Directional phrases used herein, such as, for example and without
limitation, top, bottom, left, right, upper, lower, front, back,
and derivatives thereof, relate to the orientation of the elements
shown in the drawings and are not limiting upon the claims unless
expressly recited therein.
These drawings may not be drawn to scale and may not precisely
reflect structure or performance characteristics of any given
embodiment, and should not be interpreted as defining or limiting
the range of values or properties encompassed by example
embodiments.
An object of the invention is to provide a flexible antenna
assembly, including an antenna integrally formed with a coaxial
cable, such that mobile applications are more efficient and
comfortable by eliminating the need to transport a
separately-connected antenna. Some embodiments may have an antenna
assembly integrally formed with a flexible coaxial cable, thereby
removing the need for loss-inducing adapters between a radio and an
antenna. The disclosed antenna assembly may further allow for the
efficient and comfortable use of antennas for mobile applications,
such as by law enforcement and military personnel in remote
locations. Whereas traditional antennas are often rigid, this
antenna assembly may be flexible, thereby allowing a user to easily
and simultaneously transport and use the antenna.
As used herein, an annular surface may be defined as an end of a
hollow cylinder. Bandwidth may be defined as a frequency range over
which an antenna assembly can operate. Dipole may be defined as an
electrical conductor connected to a radio-frequency feed line, with
the dipole having an associated length dictated by a desired lower
limit operating frequency. Flexible may be defined as capable of
deforming without breaking. Magnetic element may be defined as a
component with resistance and positive reactance that inhibits
common mode interfering signals from passing therethrough to a
radiating element. Operating frequency may be defined as a desired
frequency broadcasted or received by an antenna assembly. For
example, a lower limit operating frequency may be the lowest
frequency that can be received or transmitted by the antenna.
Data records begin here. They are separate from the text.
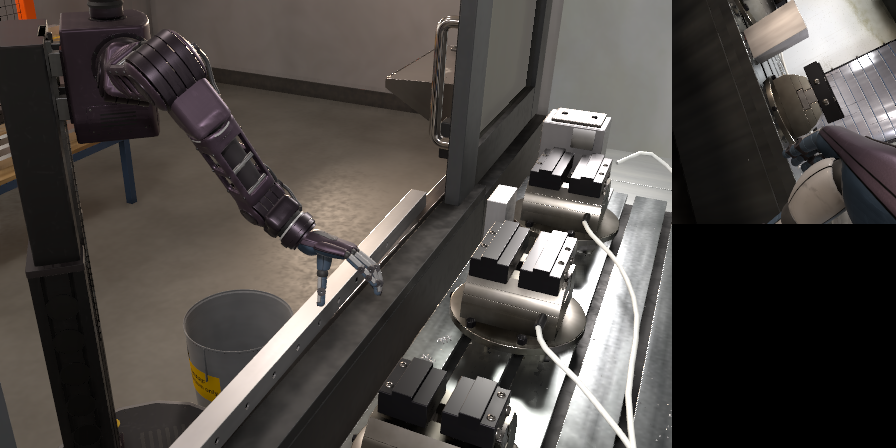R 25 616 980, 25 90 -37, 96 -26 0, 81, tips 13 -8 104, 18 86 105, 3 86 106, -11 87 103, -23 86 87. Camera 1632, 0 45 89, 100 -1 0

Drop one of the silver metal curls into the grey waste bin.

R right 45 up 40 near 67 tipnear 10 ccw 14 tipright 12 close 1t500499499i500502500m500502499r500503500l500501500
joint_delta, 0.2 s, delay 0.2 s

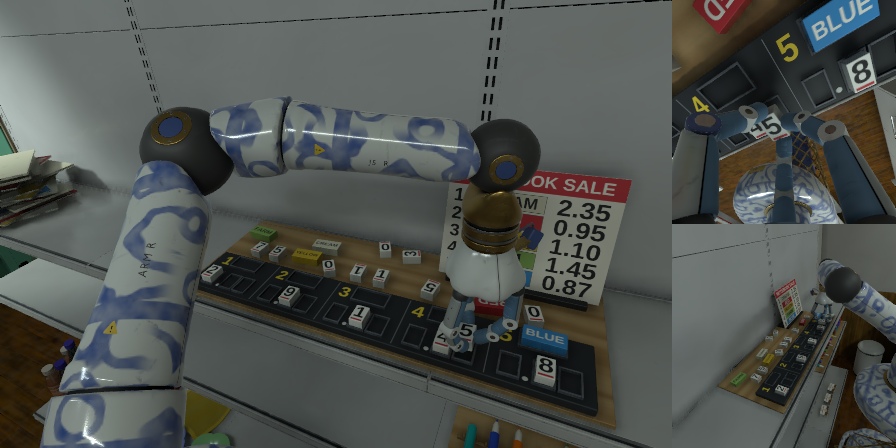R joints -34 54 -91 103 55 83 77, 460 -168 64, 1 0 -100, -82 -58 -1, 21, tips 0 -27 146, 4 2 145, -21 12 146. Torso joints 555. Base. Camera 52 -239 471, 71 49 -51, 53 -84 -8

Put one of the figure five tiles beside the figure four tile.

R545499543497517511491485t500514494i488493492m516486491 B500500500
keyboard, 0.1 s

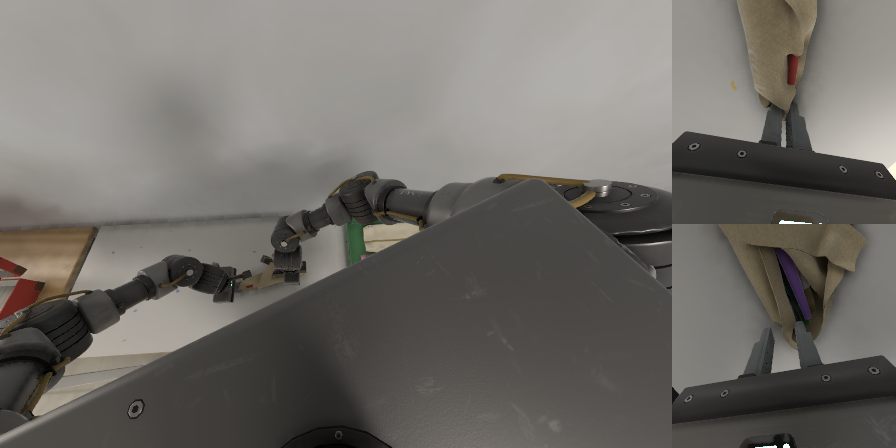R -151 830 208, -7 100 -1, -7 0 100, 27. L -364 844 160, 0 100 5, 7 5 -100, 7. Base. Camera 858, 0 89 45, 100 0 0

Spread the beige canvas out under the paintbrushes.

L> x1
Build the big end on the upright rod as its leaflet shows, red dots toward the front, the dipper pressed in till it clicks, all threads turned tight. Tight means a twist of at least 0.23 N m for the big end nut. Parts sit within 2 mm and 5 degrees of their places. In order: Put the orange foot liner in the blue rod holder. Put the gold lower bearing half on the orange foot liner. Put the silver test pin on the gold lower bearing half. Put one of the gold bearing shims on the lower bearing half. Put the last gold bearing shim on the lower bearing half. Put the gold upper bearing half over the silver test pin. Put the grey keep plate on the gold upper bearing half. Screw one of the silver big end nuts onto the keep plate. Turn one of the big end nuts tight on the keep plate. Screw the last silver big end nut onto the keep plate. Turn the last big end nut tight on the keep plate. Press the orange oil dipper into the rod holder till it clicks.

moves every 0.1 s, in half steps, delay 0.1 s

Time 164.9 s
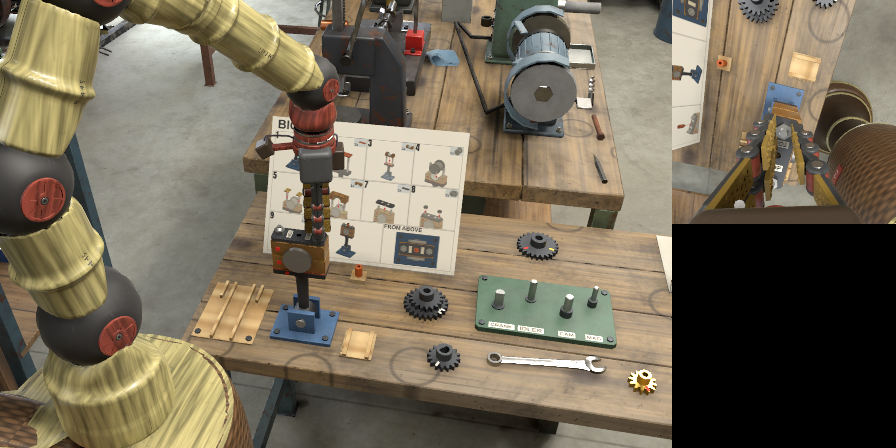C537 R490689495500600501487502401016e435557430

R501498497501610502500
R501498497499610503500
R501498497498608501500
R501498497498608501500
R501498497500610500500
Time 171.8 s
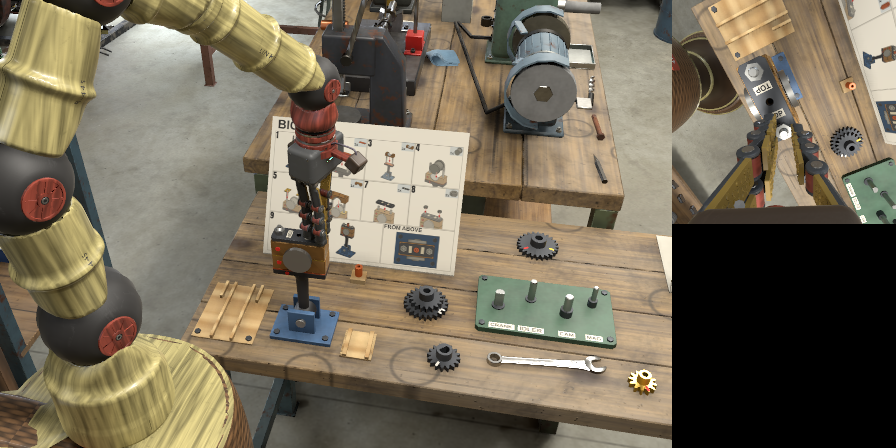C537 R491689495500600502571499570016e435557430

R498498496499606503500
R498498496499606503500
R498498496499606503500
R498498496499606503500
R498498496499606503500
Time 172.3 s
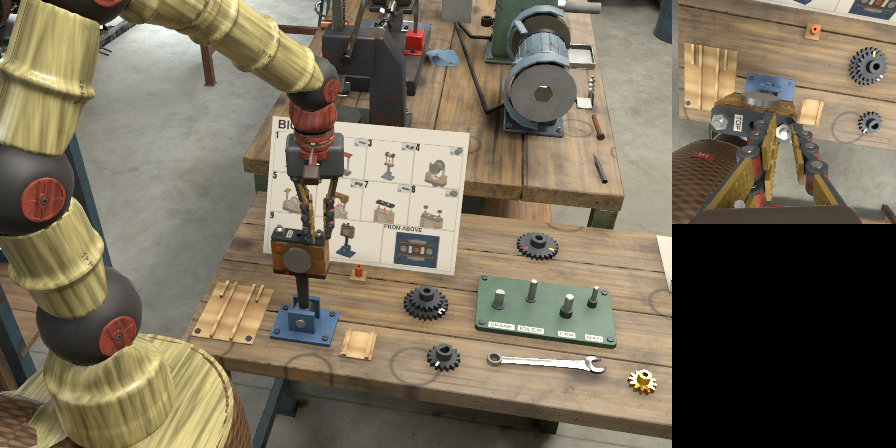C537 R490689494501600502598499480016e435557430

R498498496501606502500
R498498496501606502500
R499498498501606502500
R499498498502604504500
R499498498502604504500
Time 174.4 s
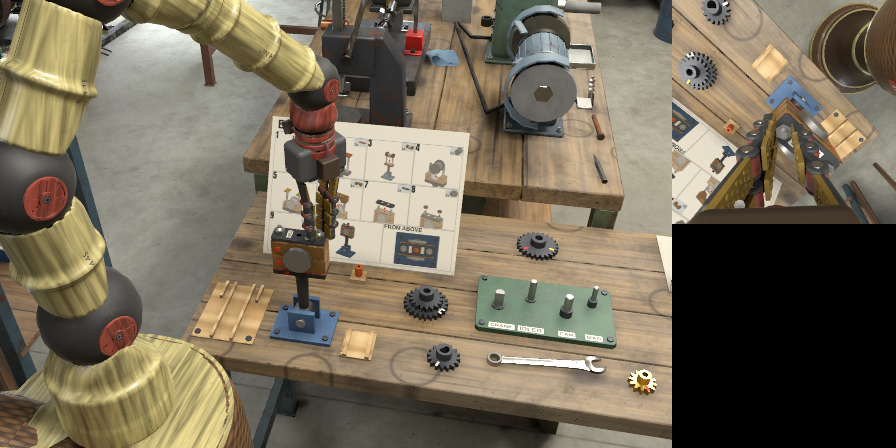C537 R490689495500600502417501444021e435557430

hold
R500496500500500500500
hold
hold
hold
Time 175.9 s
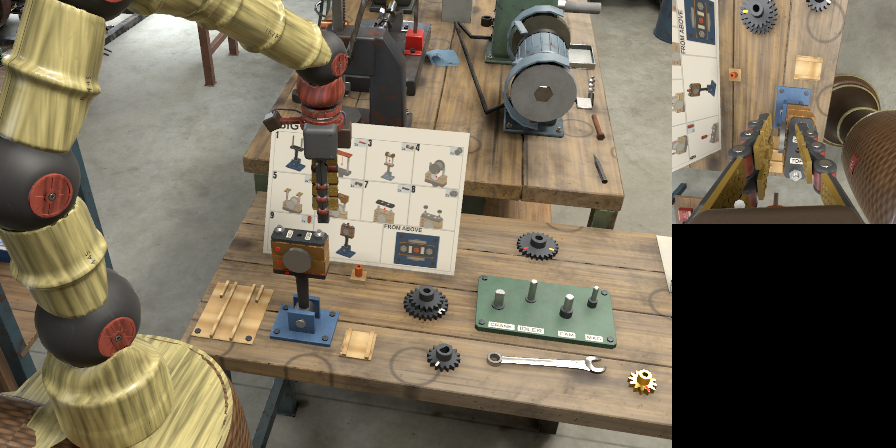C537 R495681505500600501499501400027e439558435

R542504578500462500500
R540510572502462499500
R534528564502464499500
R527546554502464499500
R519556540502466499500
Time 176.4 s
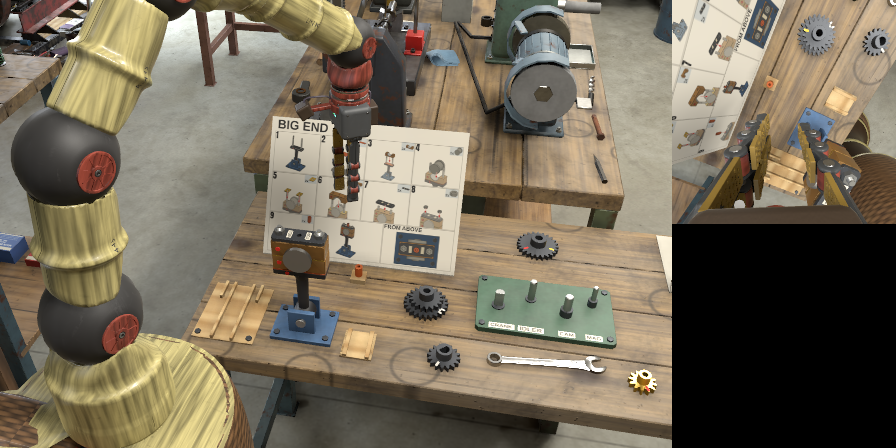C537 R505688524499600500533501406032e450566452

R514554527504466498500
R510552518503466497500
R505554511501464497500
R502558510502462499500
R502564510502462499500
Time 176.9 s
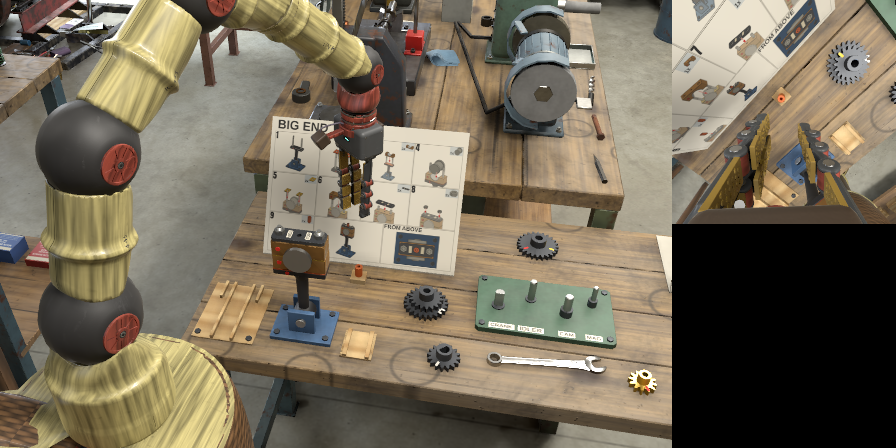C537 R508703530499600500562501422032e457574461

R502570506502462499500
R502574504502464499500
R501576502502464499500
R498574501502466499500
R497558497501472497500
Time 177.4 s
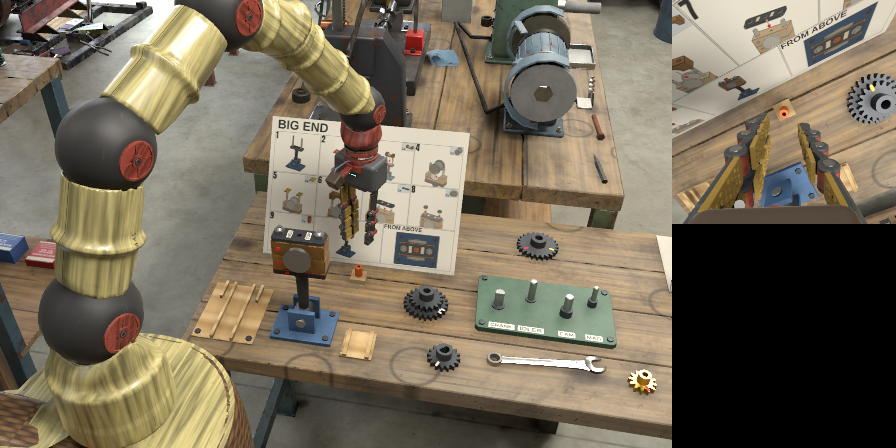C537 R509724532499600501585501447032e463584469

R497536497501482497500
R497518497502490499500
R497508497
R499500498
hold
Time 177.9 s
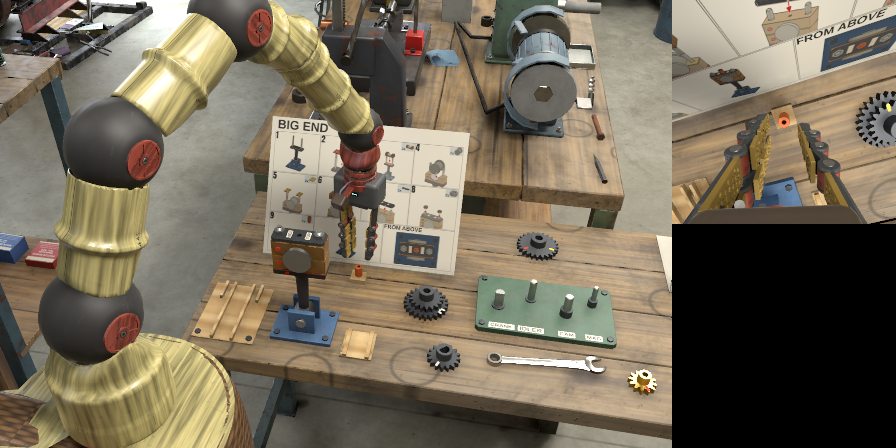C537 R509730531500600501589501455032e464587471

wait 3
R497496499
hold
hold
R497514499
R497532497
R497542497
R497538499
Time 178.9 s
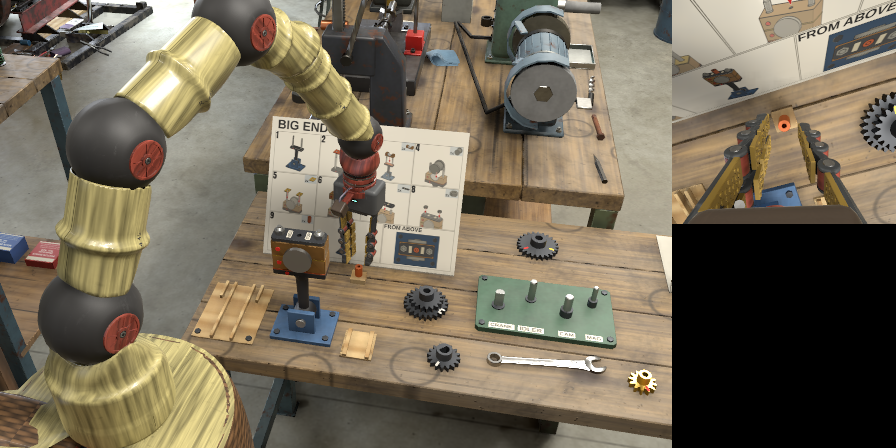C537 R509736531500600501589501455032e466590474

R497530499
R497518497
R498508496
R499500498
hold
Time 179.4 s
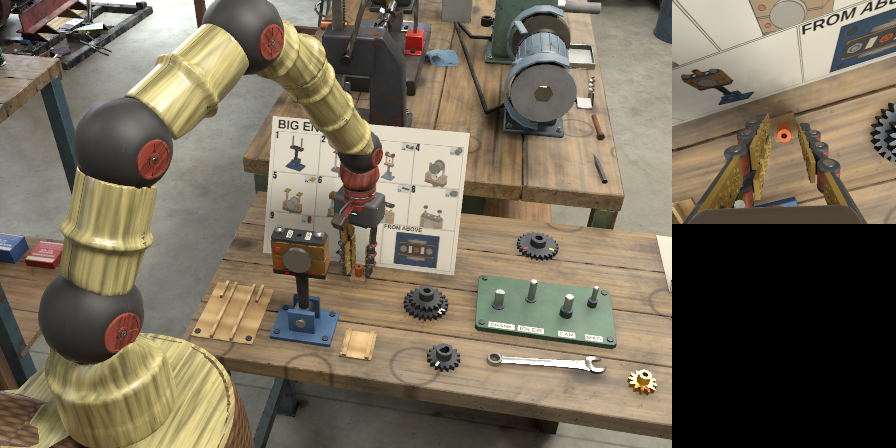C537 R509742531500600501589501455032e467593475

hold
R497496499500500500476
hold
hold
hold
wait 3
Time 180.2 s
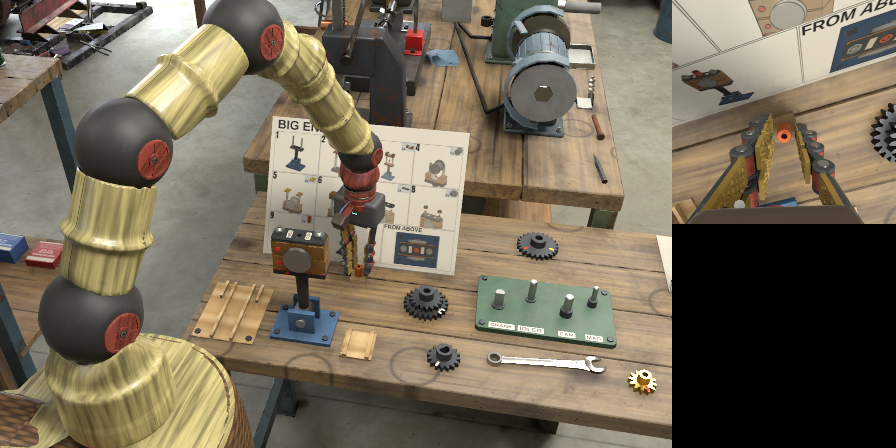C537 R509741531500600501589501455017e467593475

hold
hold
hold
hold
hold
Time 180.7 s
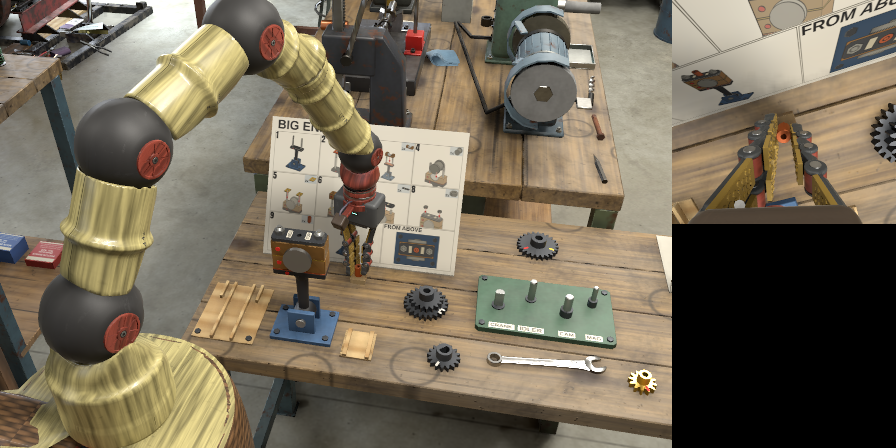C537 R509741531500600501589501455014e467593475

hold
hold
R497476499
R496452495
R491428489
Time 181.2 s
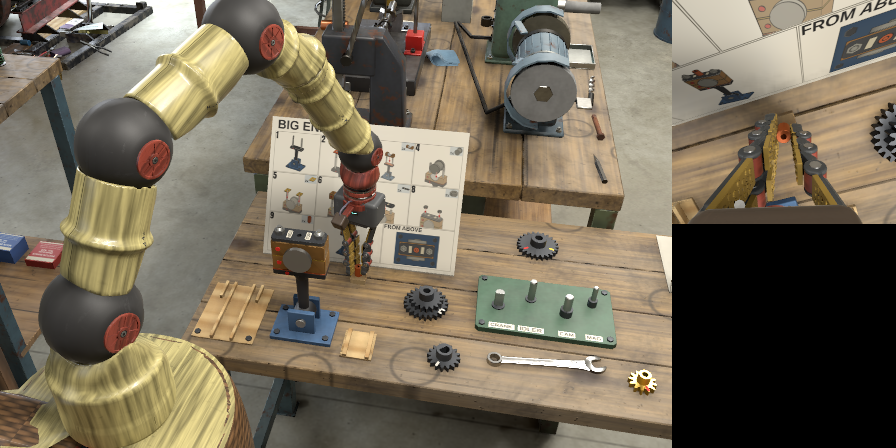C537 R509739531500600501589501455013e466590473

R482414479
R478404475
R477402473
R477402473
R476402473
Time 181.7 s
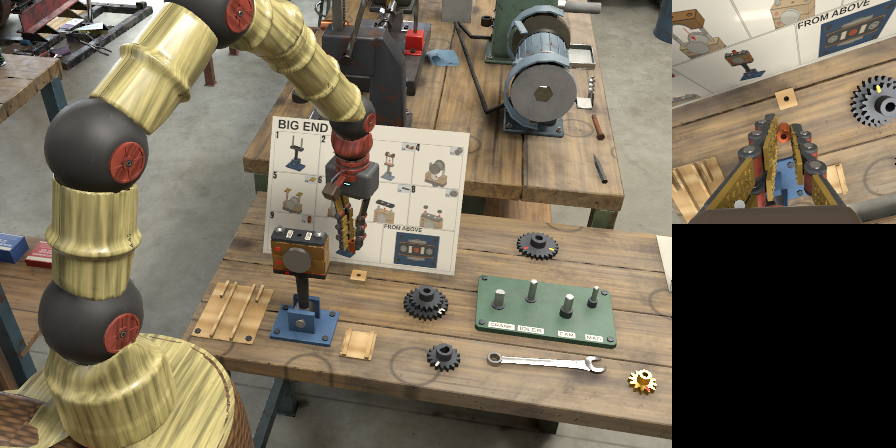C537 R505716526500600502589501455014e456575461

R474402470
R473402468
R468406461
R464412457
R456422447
Similarly, a higher limit operating frequency is the highest
frequency that can be received or transmitted by the antenna.
Radiating element may be defined as a component of an antenna
assembly that is capable of receiving or transmitting radio
frequency (RF) energy. Sheath may be defined as a close-fitting
protective covering having a diameter greater than a diameter of
the structure that is encased by the sheath.
Some embodiments may include an antenna assembly having a coaxial
cable, at least one radiating element, and a flexible outer sheath.
The coaxial cable may include an outer jacket that surrounds a
metallic shield. The shield may surround an internal conductor such
that the outer jacket has an associated diameter greater than a
diameter of the metallic shield, and the metallic shield may have a
diameter greater than a diameter of the internal conductor. Each
radiating element may be adapted to receive and/or transmit radio
signals of varying frequencies. In some embodiments, the radiating
elements may be metallic sheaths. Alternatively, the radiating
elements may be copper braids.
Some embodiments may include a lower limit radiating element having
a first annular surface opposite a second annular surface, with a
hollow body disposed therebetween joining the first and second
annular surfaces together. The first and second annular surfaces
may include a diameter that is greater than the diameter of the
outer jacket such that the radiating element can surround at least
a portion of the coaxial cable. The first annular surface of the
lower limit radiating element may couple with the metallic shield
disposed within the outer jacket of the cable, thereby allowing a
transfer of energy between the lower limit radiating element and
the shield. Similarly, the flexible outer sheath may include a
first end opposite a second end, with a hollow body disposed
therebetween joining the first and second ends together. The outer
sheath may include a diameter that is substantially uniform along
the hollow body, the diameter being greater than the diameter of
the lower limit radiating element, allowing the outer sheath to
surround the lower limit radiating element and the coaxial
cable.
The lower limit radiating element may be adapted to form a dipole
having a length between about 1/4 and 1/2 of a wavelength of a
lower limit operating frequency of a radio, such as a receiver or a
transmitter to which the radiating element may be electrically
coupled via an electrical connector, such as a radio frequency (RF)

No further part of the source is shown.